Today, Google gave Android devs a peak at the future experiences they’ll be able to design on wearable devices, and it looks downright pleasant. It’s all about simplicity and usefulness.

While Google is initially focusing on watches for its new Android Wear endeavor, the idea is to extend the Android operating system onto many devices. The new developer preview Google announced today provides a taste of the universal experience Google is looking to implement.

The Android Wear software development kit (SDK) and new application programming interfaces (APIs) will launch later this year, Google said. New features will include the ability to create custom card layouts, move data between phones and wearables, display data from sensors, and support voice commands.

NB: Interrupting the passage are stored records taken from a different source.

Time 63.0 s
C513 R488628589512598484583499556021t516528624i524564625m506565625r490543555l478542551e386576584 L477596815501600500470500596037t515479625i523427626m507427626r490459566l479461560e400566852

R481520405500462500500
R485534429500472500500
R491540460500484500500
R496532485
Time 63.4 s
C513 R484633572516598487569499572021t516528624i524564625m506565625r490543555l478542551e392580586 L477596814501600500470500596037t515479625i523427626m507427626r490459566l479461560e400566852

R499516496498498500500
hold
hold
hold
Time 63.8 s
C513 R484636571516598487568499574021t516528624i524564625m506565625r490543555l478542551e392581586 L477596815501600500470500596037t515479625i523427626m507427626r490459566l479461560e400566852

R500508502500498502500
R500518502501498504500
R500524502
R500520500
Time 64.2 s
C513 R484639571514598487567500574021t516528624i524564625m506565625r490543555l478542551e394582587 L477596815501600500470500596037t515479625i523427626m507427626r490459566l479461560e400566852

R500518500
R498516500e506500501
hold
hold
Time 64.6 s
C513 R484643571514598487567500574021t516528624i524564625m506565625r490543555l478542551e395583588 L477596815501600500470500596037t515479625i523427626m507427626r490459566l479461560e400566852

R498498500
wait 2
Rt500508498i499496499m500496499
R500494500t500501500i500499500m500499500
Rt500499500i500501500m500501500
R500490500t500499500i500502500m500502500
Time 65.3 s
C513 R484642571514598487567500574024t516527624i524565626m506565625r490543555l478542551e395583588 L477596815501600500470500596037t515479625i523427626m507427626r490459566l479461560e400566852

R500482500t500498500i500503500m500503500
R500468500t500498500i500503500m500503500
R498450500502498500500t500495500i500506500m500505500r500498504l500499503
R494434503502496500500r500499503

The Android Wear developer preview is available now. It includes an app for phones and tablets, sample applications with new APIs, and an option to run Android Wear’s features on an emulator and shoot notifications over to it.

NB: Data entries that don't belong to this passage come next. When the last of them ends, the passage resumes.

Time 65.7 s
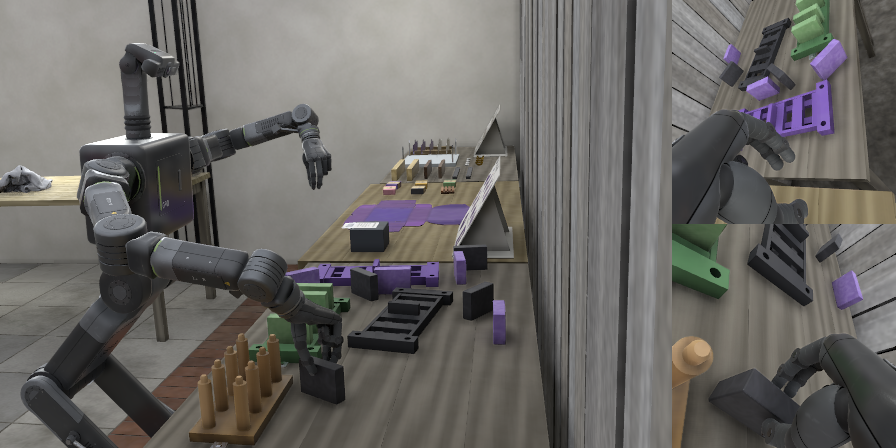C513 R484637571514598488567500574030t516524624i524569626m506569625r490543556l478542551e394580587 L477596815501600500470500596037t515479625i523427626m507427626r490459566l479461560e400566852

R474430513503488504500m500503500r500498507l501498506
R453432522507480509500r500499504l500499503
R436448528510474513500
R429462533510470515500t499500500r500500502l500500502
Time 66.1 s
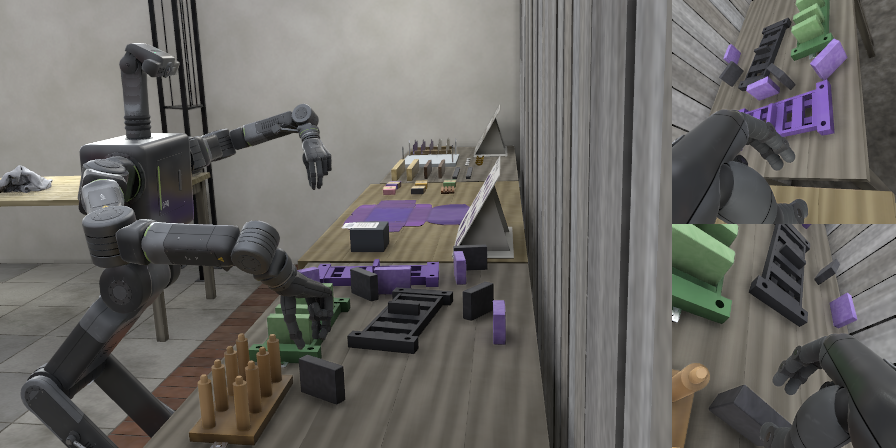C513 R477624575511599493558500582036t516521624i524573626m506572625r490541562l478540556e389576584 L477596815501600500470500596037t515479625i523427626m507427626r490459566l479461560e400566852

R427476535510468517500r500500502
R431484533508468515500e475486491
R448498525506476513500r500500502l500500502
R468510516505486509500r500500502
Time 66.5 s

The guide for the preview shows how developers can start to move their apps over to wearables in neat, visually compelling ways.

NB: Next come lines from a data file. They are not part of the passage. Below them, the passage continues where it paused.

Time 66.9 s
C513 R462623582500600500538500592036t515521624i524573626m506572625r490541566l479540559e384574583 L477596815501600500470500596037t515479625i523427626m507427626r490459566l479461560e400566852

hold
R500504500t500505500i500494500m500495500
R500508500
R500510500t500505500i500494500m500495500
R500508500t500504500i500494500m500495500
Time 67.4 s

For now, the preview lets developers incorporate actions for people to take in an app, images to run in the background, and icons to float on screen next to notifications. They can add “pages” for multiple bits of information a person can swipe through horizontally. Alternatively, they can display “stacks” of information to flip through vertically. And the preview lets someone click a button to send a fast message in response to a message from a friend as an alternative to replying in your own words with your voice.

Google splits displays of information for Android Wear into two categories: suggesting and demanding.

Suggesting implies the most typical content a user would be interested in viewing while swiping vertically or horizontally on a device’s screen. For example, a user could breeze through information about a destination, an upcoming trip, and a conversation with a friend. Suggestions like this form a critical piece of the Android Wear experience that Google wants to enable, which boils down to delivering the right stuff at the right time.

Still, a device can’t know everything. So alongside suggestions, there are demands, which stand for tasks a person can proactively call up. Voice commands could initiative these sorts of processes, like setting a timer, requesting a cab, or identifying a song. Still, Google wants to keep interactions to a minimum.

Google offers some best practices to developers on the design front: “Omit needless text from your notifications. Design for glanceability, not reading, Use words and phrases, not sentences. Show, don’t tell: where possible use simple icons, glyphs, and visualizations to convey your message.”

And Google advises developers to only use vibration under urgent circumstances. Anything less critical can just bubble up on the screen without other cues.

For those who learn by watching YouTube videos, Google has furnished a couple of those as well as a new Google+ community. Of course.

Even so, Google doesn’t want all of its hot new Android Wear code appearing just anywhere yet. Developers seeking access to the developer preview must promise not to port over even a drop of it to a device that’s not supported in the Android Wear program:

3.3 You may not use the Developer Preview for any purpose not expressly permitted by this License Agreement. Except to the extent required by applicable third party licenses, you may not: (a) copy (except for backup purposes), modify, adapt, redistribute, decompile, reverse engineer, disassemble, or create derivative works of the Developer Preview or any part of the Developer Preview; or (b) load any part of the Developer Preview onto a mobile handset or wearable computing device or any other hardware device except an Android Wear device, combine any part of the Developer Preview with other software, or distribute any software or device incorporating a part of the Developer Preview.